Cientistas do King’s College London relatam que um composto experimental, o KCL-286, reparou marcadores de danos ao DNA e reduziu a inflamação cerebral em um modelo de camundongo com doença de Alzheimer. A equipe afirma que o medicamento — originalmente desenvolvido para lesões na medula espinhal — já completou os testes de Fase 1 de segurança e tolerabilidade em humanos, o que poderia acelerar os planos para futuros estudos clínicos.
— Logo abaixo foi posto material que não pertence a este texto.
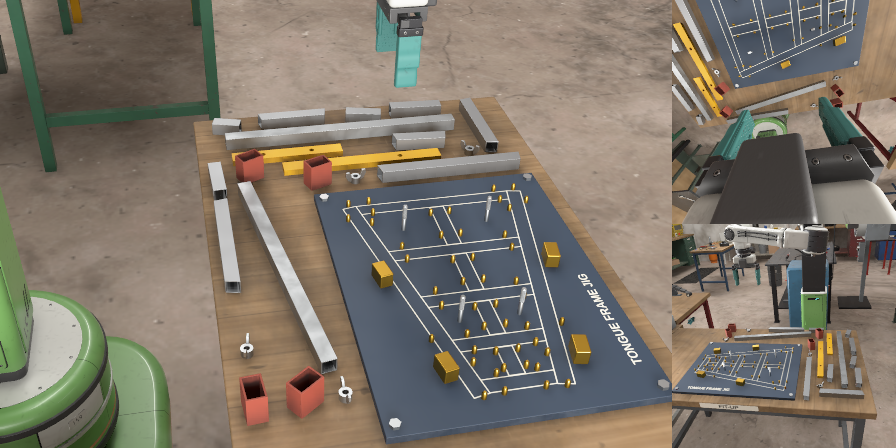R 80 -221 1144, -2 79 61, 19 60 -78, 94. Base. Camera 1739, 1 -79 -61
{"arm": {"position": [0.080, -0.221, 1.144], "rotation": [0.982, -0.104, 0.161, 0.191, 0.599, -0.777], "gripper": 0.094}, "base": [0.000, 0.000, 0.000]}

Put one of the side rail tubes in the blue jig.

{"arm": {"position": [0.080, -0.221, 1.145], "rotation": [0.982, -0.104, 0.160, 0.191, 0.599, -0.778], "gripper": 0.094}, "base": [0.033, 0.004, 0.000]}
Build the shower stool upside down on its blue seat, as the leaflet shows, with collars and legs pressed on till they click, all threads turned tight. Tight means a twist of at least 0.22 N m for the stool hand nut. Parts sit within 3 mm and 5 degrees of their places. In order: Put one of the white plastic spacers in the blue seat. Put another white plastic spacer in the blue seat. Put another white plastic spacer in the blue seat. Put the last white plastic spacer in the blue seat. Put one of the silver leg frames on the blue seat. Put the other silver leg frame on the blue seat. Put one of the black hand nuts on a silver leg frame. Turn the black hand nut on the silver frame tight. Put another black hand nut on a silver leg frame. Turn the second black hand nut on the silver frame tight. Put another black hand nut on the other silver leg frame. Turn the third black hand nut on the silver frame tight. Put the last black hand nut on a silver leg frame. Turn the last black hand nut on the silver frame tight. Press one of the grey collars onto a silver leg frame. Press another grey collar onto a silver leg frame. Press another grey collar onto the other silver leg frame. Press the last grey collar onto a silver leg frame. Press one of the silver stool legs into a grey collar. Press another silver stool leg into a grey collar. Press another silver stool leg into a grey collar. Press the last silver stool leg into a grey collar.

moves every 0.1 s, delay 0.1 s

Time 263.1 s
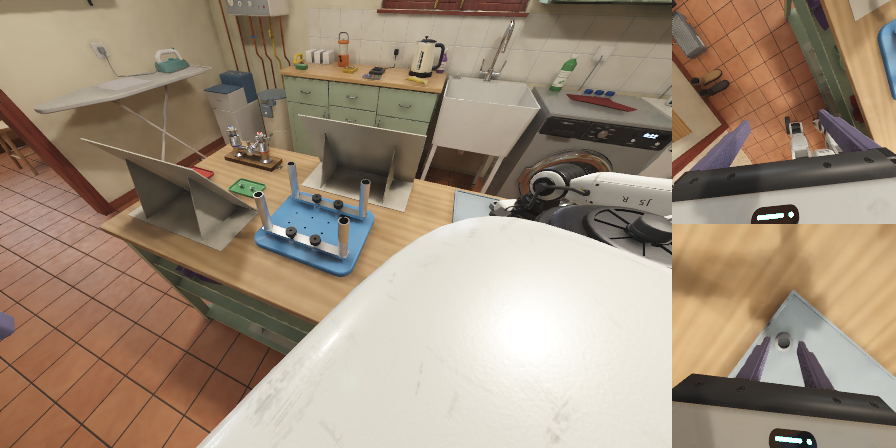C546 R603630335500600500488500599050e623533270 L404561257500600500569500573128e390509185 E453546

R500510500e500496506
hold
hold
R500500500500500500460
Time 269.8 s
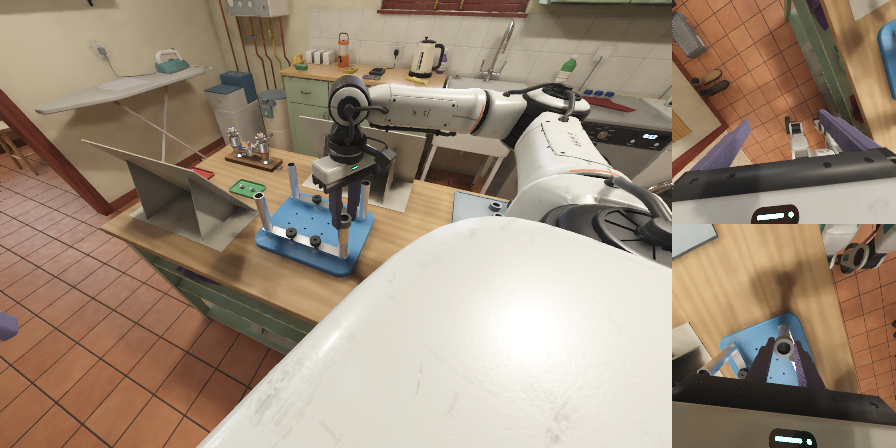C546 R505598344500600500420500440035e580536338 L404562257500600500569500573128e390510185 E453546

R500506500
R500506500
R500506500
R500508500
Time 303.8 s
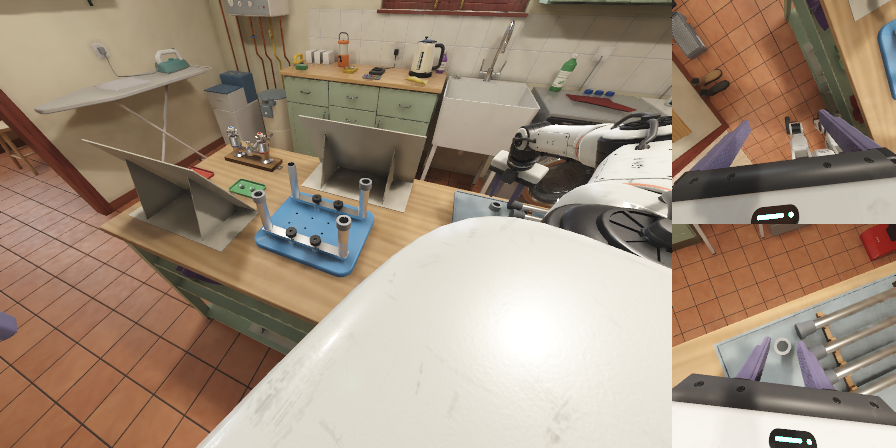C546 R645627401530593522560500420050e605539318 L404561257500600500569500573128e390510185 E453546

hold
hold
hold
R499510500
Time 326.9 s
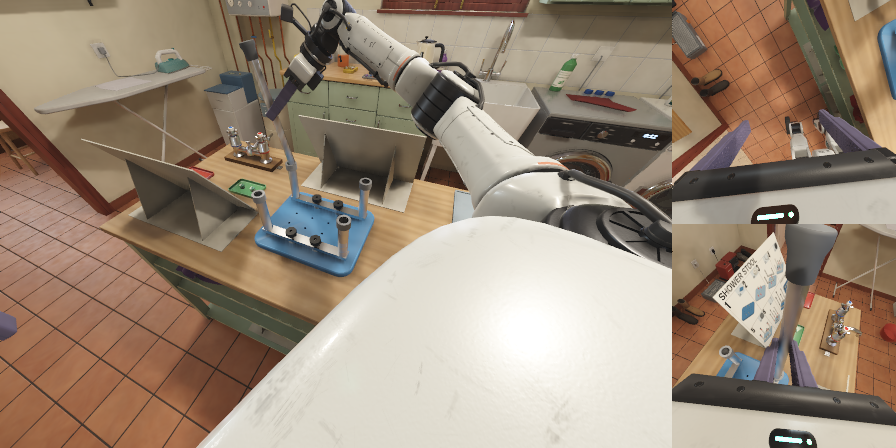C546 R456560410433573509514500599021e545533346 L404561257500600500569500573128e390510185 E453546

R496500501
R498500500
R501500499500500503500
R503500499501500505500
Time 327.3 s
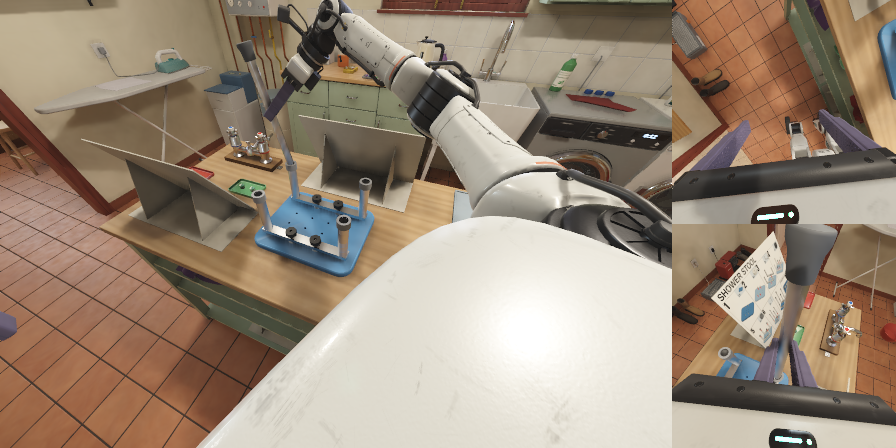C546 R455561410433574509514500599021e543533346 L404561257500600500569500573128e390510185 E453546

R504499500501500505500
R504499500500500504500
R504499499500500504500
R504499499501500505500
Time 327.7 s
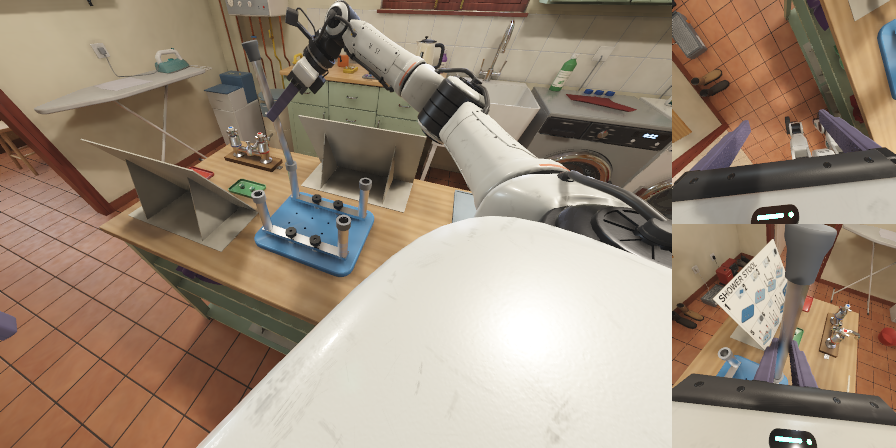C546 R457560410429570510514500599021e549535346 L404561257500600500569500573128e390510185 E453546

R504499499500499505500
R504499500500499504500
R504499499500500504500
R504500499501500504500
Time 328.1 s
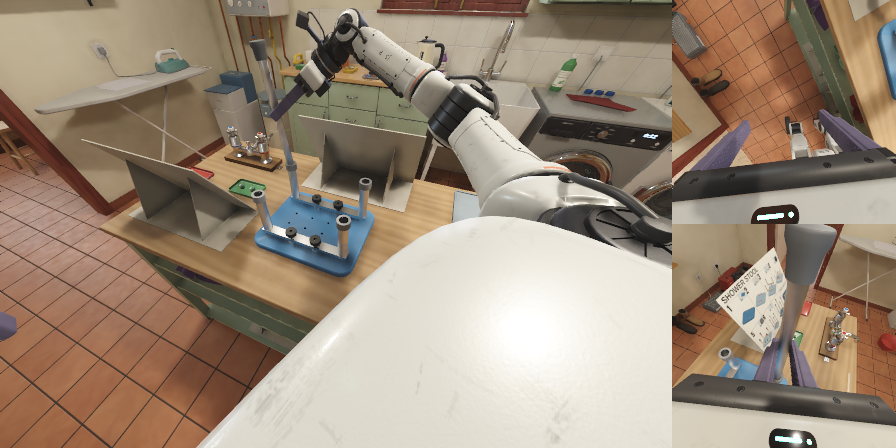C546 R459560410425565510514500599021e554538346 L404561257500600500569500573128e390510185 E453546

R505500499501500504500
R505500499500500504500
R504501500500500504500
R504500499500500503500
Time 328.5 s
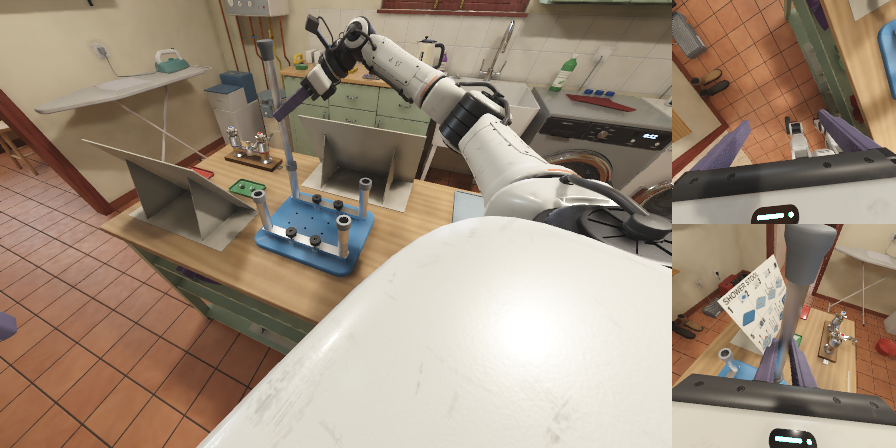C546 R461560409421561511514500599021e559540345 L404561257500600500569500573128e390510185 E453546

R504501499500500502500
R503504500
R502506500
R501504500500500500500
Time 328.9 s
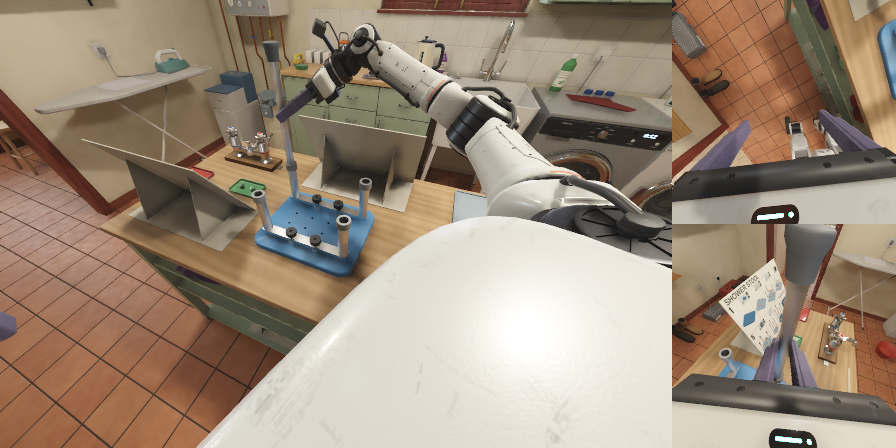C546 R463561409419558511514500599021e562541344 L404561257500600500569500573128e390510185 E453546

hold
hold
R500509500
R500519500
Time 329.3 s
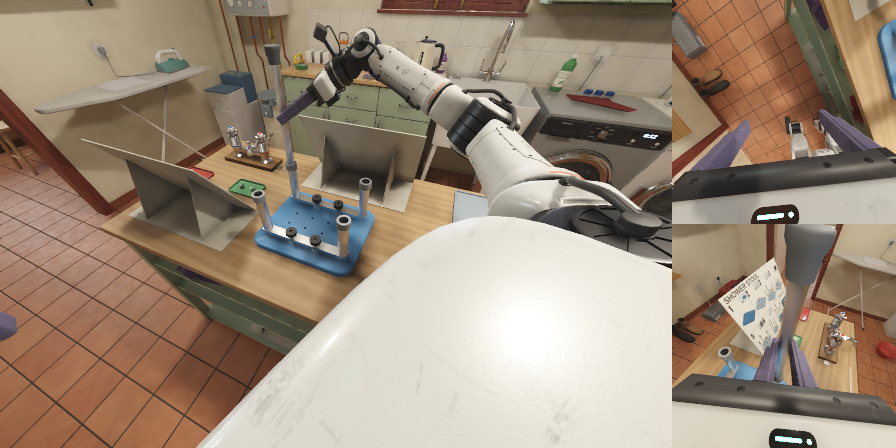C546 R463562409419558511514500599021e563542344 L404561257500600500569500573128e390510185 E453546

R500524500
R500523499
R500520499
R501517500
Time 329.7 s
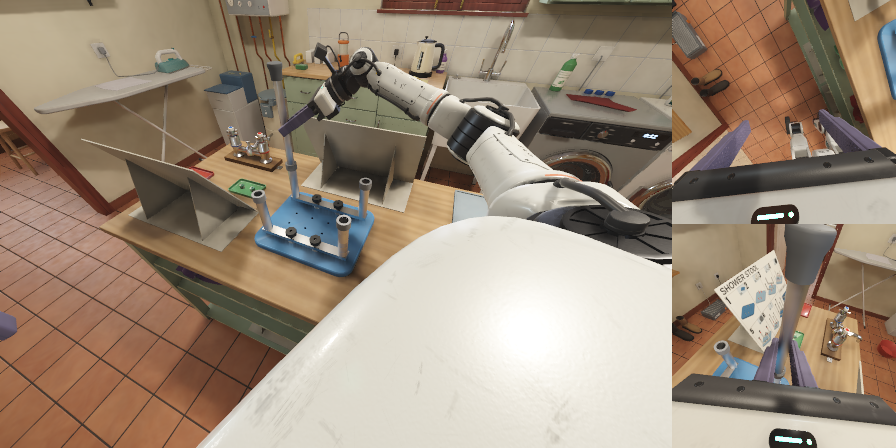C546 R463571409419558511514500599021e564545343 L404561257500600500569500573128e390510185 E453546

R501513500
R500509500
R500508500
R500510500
Pesquisadores do King’s College London afirmam ter identificado uma potencial nova abordagem para o tratamento do Alzheimer que ataca alterações biológicas que se acredita surgirem logo no início do curso da doença.
Em um trabalho publicado na FEBS Open Bio, a equipe relata que o KCL-286 — descrito como um agonista do receptor de ácido retinoico beta (RARβ) "primeiro da categoria" — reduziu sinais de danos ao DNA neuronal e diminuiu a inflamação nos cérebros de camundongos usados como modelo para a doença de Alzheimer.
O professor Jonathan Corcoran, neurocientista do King’s College London que liderou a pesquisa, disse que o composto é uma molécula pequena oralmente biodisponível e já "passou nos testes de Fase 1 de segurança e tolerabilidade humana", um marco que, segundo ele, poderia encurtar os cronogramas típicos de desenvolvimento.
A Dra. Maria B. Goncalves, que gerenciou o projeto de desenvolvimento do medicamento, disse que as descobertas sugerem que o KCL-286 pode ter potencial como uma terapia modificadora da doença, pois afeta tanto os danos ao DNA quanto a inflamação — processos que os pesquisadores descrevem como ocorrendo muito cedo na progressão do Alzheimer.
Natasha Hill, uma das primeiras autoras do artigo, disse que o estudo apoia uma estratégia de visar múltiplas vias relevantes para a doença, em vez de um único marco.
De acordo com o King’s, o medicamento atua na via do ácido retinoico envolvida na biologia da vitamina A, e os pesquisadores apontaram trabalhos anteriores que ligam disrupções nessa via a alterações relacionadas ao Alzheimer. Eles também disseram que evidências anteriores de que o KCL-286 pode promover o reparo de quebras de fita dupla de DNA em outros contextos neurológicos ajudaram a motivar o teste do composto em um modelo de camundongo com Alzheimer.
Os pesquisadores enfatizaram que as evidências relatadas até agora provêm de estudos com camundongos, e que mais trabalhos seriam necessários para determinar se a abordagem se traduz para pessoas com doença de Alzheimer.
O estudo foi financiado pelo UK Medical Research Council e pelo Wellcome Trust, informou o King’s.